As you will see, both articles are focused on the ketogenic as related to IBS, and not athletes and fat for fuel or epilepsy, as those are different topics than IBS and gut health. In terms of epilepsy research, the ketogenic diet and its use in children and adolescents with intractable epilepsy indeed has been nothing short lifesaving in many cases. However, epilepsy and IBS are not interchangeable, thus the scientific approach to treating each should not be either. In regard to a “one size doesn’t fit all” approach, I certainly agree with you. Here is the last line of the longer keto article: “NOTE: As always, work with your doctor and/or dietitian to develop a customized treatment plan (diet, lifestyle, medication) that works best for you. You are unique.” Thanks for your feedback.
Thank you, Lexie. I was shocked to see keto/low carb dissed here. This way of eating is the salvation for diabetics! Richard K. Bernstein, MD, proved it using a glucometer on himself, and millions of us have furthered his proof. Long time low carb diabetic here (25 years) but found myself with IBS-D after a tetanus shot six years ago. Getting worse; glad I found the FODMAP concept this year. This helps, whereas low carb/keto hasn’t, for me. Low-carb and keto folks likely dismiss FODMAP as just another fad, too. Enough!
Hi Diana, I was a little confused by your comment. Your initial statement seemed to contradict the one made towards the end. Our article is based upon evidence-based research. The Dr. Bernstein Diet goes against the recommendations of major medical organizations, including the American Medical Association, the Academy of Nutrition and Dietetics, the American Diabetes Association, and the American Heart Association. It also conflicts with recommendations set by the U. S. Department of Agriculture (USDA) and the Physicians Committee for Responsible Medicine. It is also not exactly the same as popularized keto, so again , I am not sure what you were saying here. We stick with evidence based information.
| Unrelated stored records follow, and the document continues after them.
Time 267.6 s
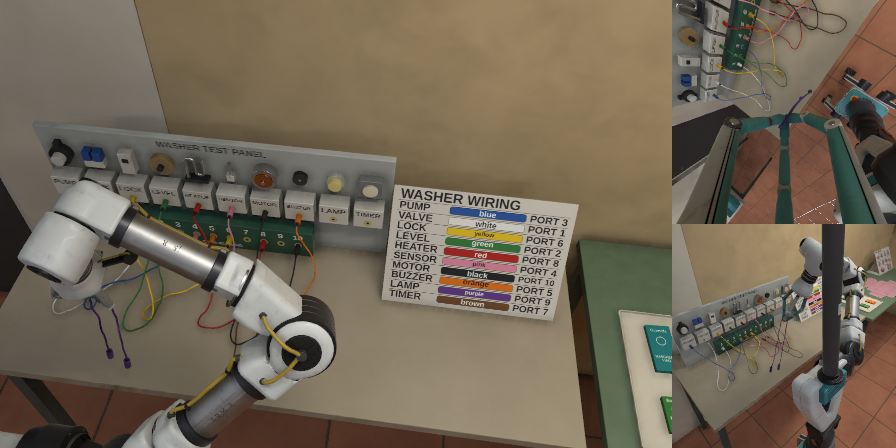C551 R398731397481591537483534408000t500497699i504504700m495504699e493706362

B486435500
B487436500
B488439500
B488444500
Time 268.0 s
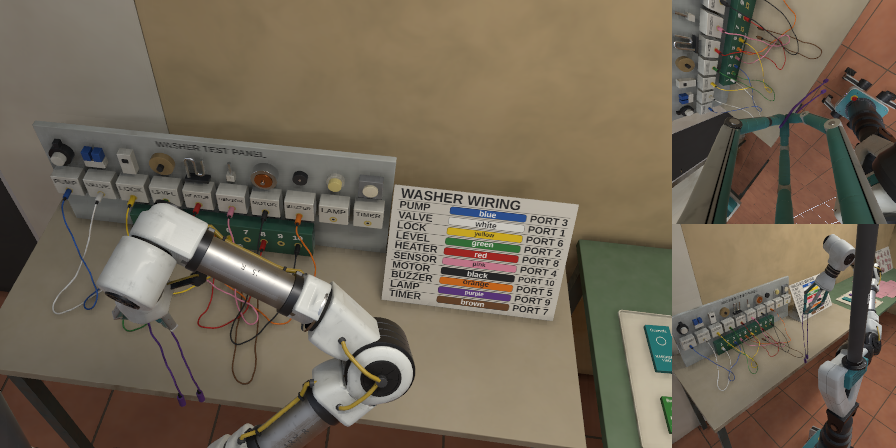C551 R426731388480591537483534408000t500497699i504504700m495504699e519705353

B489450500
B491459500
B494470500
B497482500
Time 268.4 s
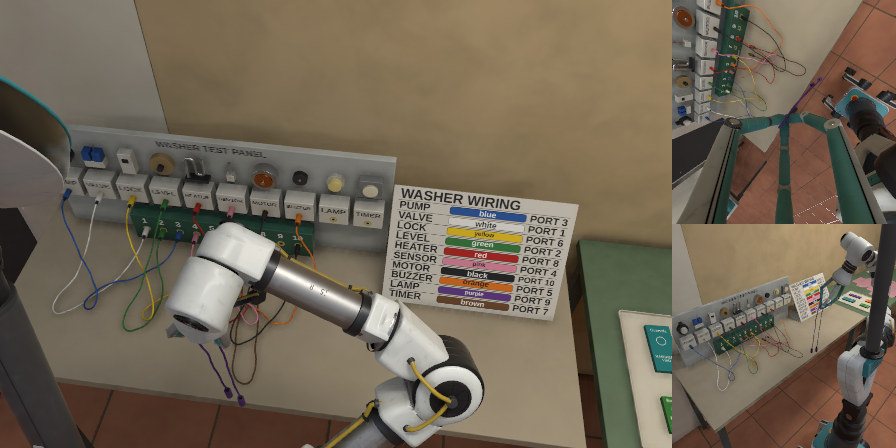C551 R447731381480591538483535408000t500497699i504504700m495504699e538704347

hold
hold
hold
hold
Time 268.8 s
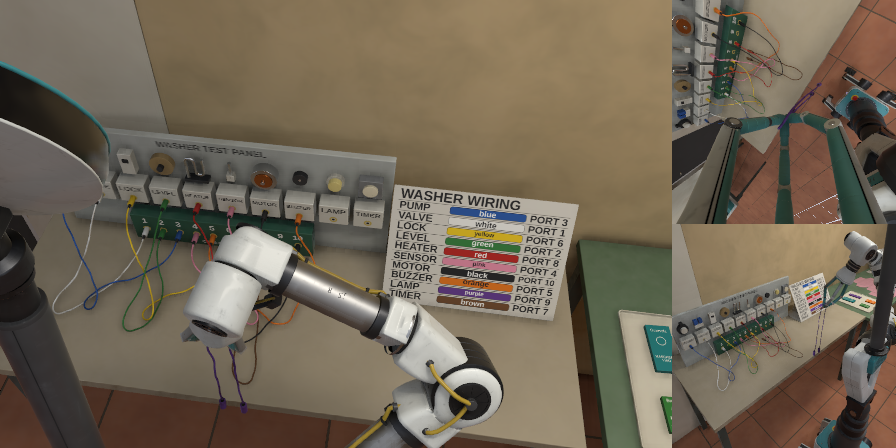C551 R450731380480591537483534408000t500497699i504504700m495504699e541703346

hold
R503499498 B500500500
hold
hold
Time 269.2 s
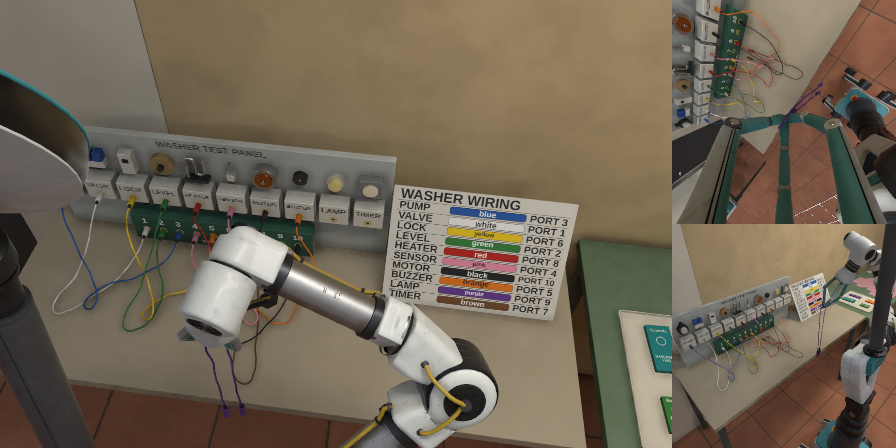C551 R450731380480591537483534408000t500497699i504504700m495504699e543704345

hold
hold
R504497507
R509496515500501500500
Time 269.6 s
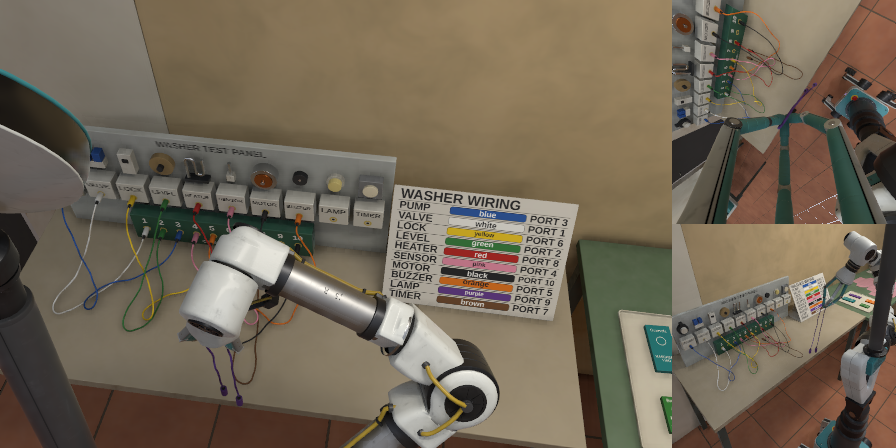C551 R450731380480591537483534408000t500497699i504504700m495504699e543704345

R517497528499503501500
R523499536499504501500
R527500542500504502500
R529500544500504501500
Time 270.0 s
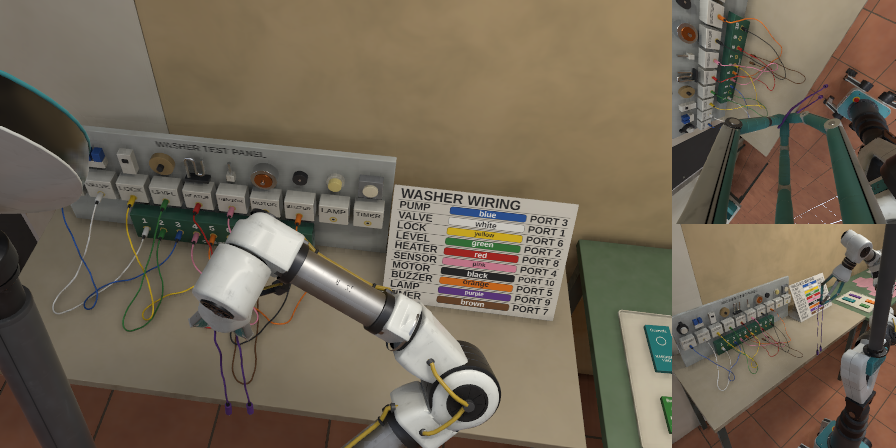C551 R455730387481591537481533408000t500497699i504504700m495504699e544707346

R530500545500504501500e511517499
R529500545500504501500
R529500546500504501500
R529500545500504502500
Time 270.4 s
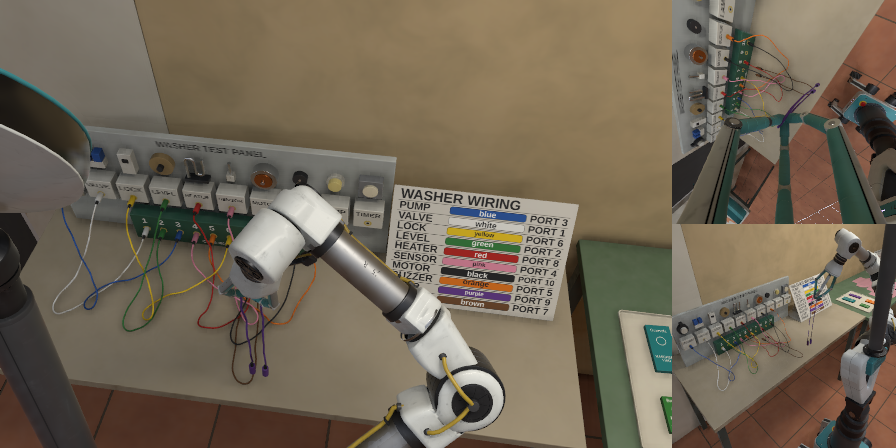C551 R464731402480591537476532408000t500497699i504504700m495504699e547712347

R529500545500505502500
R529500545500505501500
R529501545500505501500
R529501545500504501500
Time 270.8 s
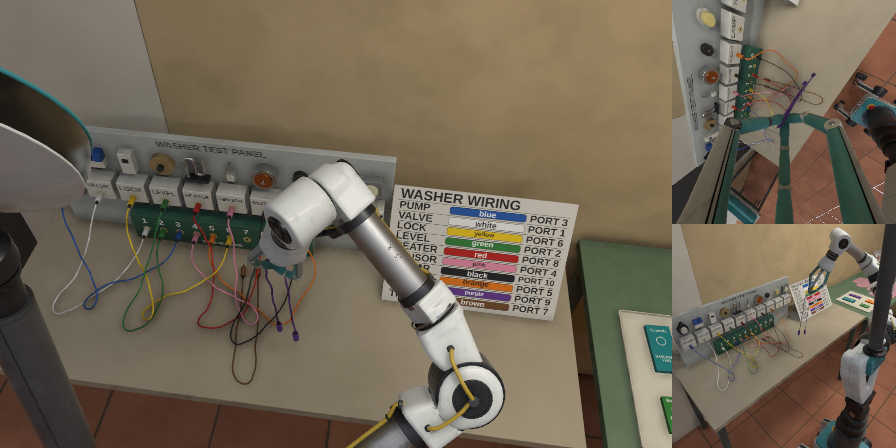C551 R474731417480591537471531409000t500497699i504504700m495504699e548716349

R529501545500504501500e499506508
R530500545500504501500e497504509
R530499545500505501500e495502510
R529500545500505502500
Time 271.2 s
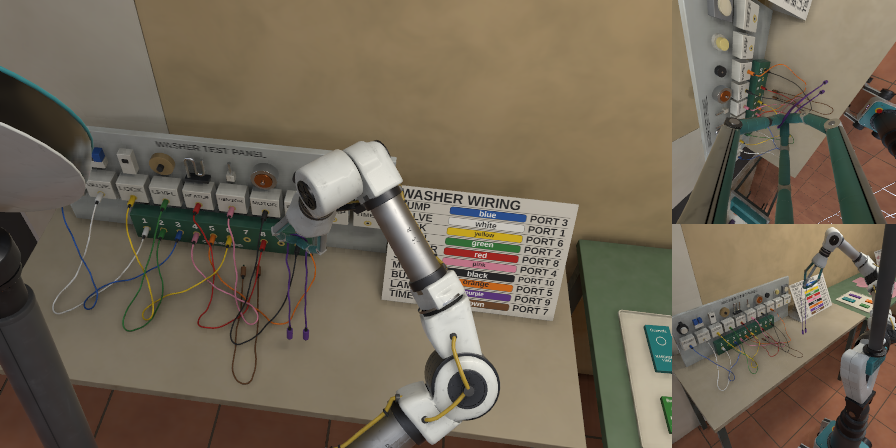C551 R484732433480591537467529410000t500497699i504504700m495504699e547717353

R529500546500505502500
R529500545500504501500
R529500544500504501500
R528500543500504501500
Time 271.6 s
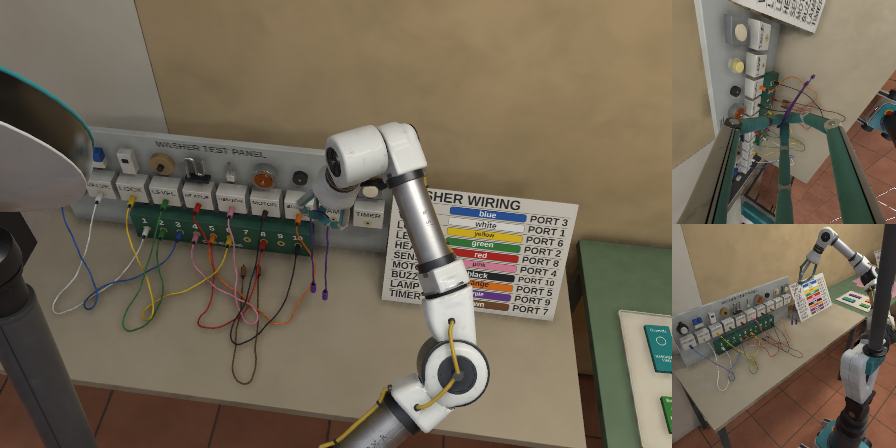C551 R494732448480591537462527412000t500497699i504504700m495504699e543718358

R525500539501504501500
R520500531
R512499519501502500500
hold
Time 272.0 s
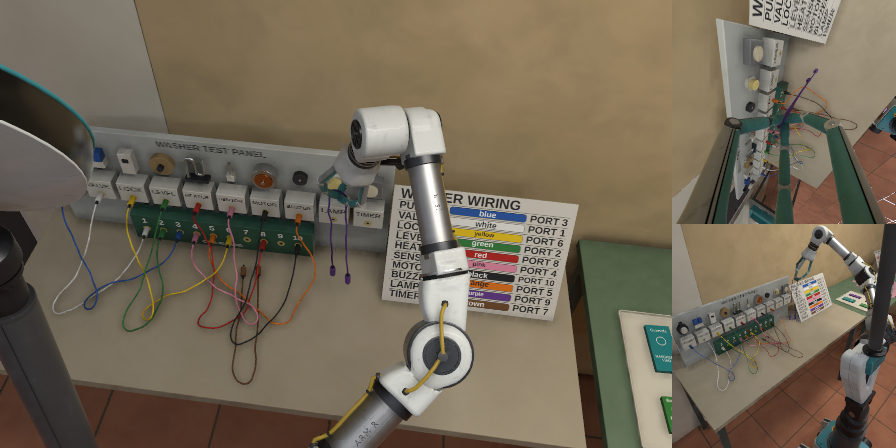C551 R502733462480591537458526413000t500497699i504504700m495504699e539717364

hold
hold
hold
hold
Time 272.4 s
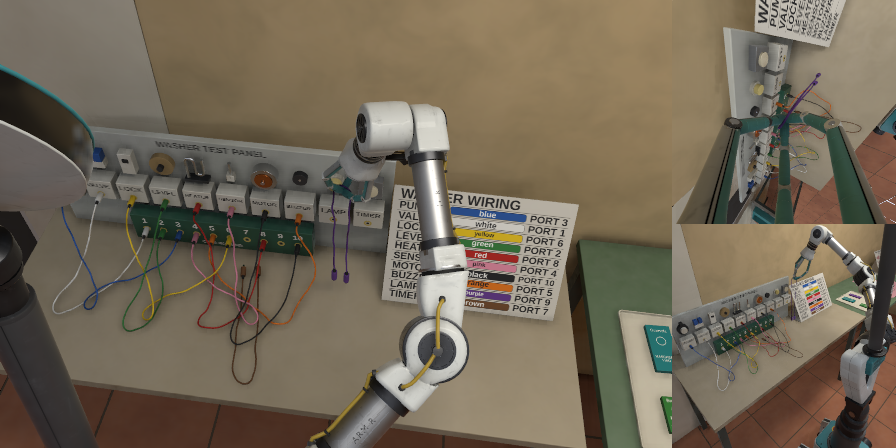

Of note, aloe vera GEL/aloe vera JUICE (both use only the inner gel-like part) does not produce the side effects listed in this article- if you follow your resource you can see this. Aloe vera LATEX (the outer skin) is almost never recommended unless in cases of severe constipation since it is a cathartic laxative. Aloe vera GEL/JUICE, however, has an extremely low side effect profile, is inexpensive, and has shown anti-inflammatory effects in both animal and human clinical trials (see one of many studies below). I would agree that for IBS/SIBO this would not be my go-to, however, it can have a very beneficial effect on conditions with more inflammation such as IBD, ulcers, or gastritis.
Hi there, the article references IBD, not IBS, as you mention at the end of your note.